Home/Blog/Llm/PagedAttention & KV-Cache Optimization: How vLLM Handles Large Scale Inference
LlmAdvancedβ€’14 min readβ€’

PagedAttention & KV-Cache Optimization: How vLLM Handles Large Scale Inference

How virtual memory paged block mapping solves GPU memory bottleneck and fragmentation in LLM inference.

Abstract Algorithms

Abstract Algorithms

Helping engineers master software engineering topics.

TLDR: Large Language Model (LLM) serving is heavily bound by GPU memory capacity due to the Key-Value (KV) cache.

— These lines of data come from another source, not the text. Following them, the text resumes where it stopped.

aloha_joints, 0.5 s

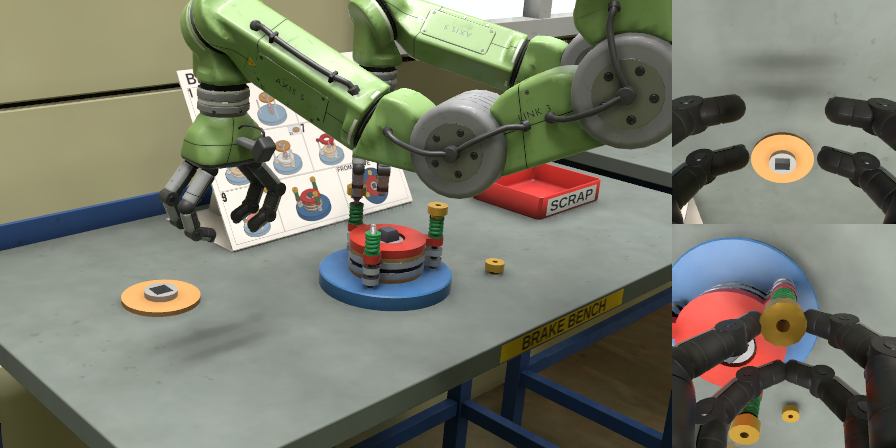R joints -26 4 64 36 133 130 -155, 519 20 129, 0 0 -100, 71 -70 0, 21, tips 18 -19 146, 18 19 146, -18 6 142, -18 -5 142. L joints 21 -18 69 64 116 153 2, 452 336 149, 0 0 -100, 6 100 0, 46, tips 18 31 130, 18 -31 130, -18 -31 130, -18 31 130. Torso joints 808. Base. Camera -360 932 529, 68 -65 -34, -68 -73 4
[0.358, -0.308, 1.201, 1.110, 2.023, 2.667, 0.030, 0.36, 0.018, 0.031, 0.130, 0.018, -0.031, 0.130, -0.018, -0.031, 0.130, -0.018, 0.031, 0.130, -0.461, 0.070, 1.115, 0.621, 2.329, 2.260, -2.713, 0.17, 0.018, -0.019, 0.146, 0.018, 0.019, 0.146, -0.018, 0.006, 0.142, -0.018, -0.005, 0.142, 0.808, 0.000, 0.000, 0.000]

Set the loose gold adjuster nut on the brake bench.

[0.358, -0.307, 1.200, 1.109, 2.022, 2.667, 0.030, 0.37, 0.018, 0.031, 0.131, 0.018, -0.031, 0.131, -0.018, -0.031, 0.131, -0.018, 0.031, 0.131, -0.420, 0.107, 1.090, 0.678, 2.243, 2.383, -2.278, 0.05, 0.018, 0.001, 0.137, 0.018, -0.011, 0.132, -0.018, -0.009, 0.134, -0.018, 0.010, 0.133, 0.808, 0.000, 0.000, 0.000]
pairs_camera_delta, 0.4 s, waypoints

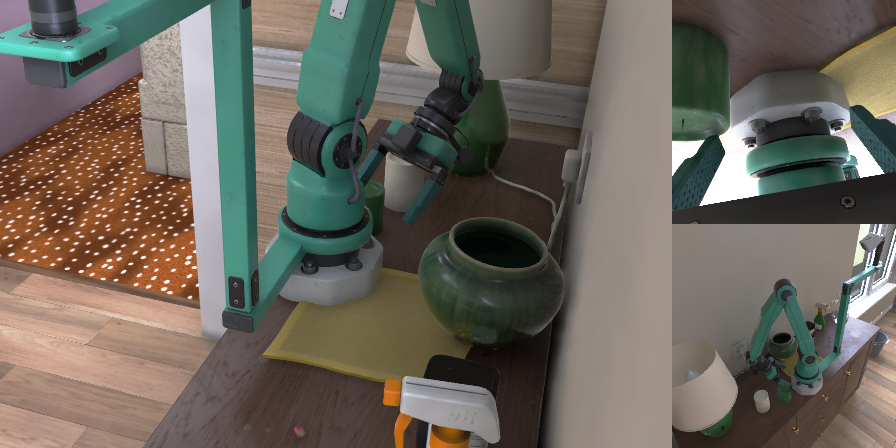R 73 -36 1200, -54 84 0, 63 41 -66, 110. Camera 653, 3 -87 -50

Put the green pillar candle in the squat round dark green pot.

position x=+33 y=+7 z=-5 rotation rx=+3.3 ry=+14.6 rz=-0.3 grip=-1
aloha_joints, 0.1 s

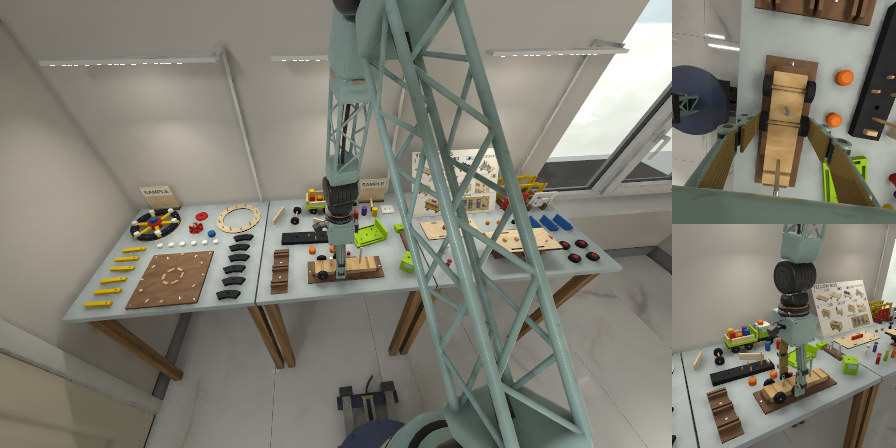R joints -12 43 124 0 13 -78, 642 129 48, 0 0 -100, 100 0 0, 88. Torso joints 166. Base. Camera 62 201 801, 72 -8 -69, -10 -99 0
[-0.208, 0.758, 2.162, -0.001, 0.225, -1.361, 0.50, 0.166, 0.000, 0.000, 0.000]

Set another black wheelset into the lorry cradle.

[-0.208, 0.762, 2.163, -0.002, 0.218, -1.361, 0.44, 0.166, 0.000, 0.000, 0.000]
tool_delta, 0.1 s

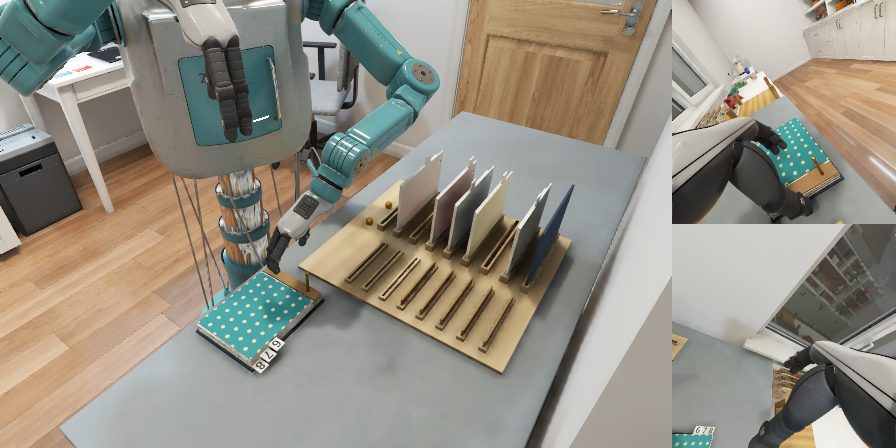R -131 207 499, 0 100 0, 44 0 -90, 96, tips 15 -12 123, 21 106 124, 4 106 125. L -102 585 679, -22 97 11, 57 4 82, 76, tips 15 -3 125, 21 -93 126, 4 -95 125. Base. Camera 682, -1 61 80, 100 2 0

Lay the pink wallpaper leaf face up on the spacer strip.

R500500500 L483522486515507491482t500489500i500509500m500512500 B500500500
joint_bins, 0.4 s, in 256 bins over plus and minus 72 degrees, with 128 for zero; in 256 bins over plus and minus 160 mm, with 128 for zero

Traditional serving frameworks allocate contiguous memory based on maximum sequence length, leading to severe fragmentation and wasted space. This guide explores how PagedAttention, inspired by operating system virtual memory, partitions the KV cache into small logical blocks to enable dynamic, non-contiguous allocations, prefix sharing, and massive throughput gains.


πŸ“– Concept: GPU Memory Bottlenecks in LLM Inference

When running inference on large transformer models, the primary bottleneck is not computing capability, but memory bandwidth and memory capacity. This is particularly true during the autoregressive generation phase, where the model outputs tokens one by one.

At each step of generation, the self-attention mechanism requires the Query vector of the current token to be multiplied by the Key vectors of all previous tokens in the sequence, followed by soft-max scaling and multiplication with the Value vectors of all previous tokens. To avoid recalculating these Key and Value vectors at every single step, inference engines cache them in GPU high-bandwidth memory (HBM). This cache is known as the Key-Value (KV) Cache.

While caching keys and values dramatically reduces CPU and GPU compute cycles, it shifts the bottleneck to memory capacity. As sequence lengths grow and batch sizes increase, the KV cache scales linearly:

$$ \text{KV Cache Size} = 2 \times \text{Batch Size} \times \text{Sequence Length} \times \text{Layers} \times \text{Attention Heads} \times \text{Head Dimension} \times \text{Precision Bytes} $$

For a Llama-3-70B model running at FP16 precision with a batch size of 32 and a context length of 4096 tokens, the KV cache alone requires tens of gigabytes of GPU HBM.

Traditionally, serving frameworks allocated a single contiguous chunk of HBM for each request's KV cache. Since the engine cannot predict the final output sequence length in advance, it pre-allocated contiguous memory corresponding to the maximum possible sequence length (e.g., 2048 or 4096 tokens). If a request terminated early after generating only 50 tokens, the memory allocated for the remaining 4046 tokens remained reserved and completely unused. This design caused severe internal fragmentation (reserved memory that goes unused) and external fragmentation (free memory split into small segments, making it impossible to schedule new requests).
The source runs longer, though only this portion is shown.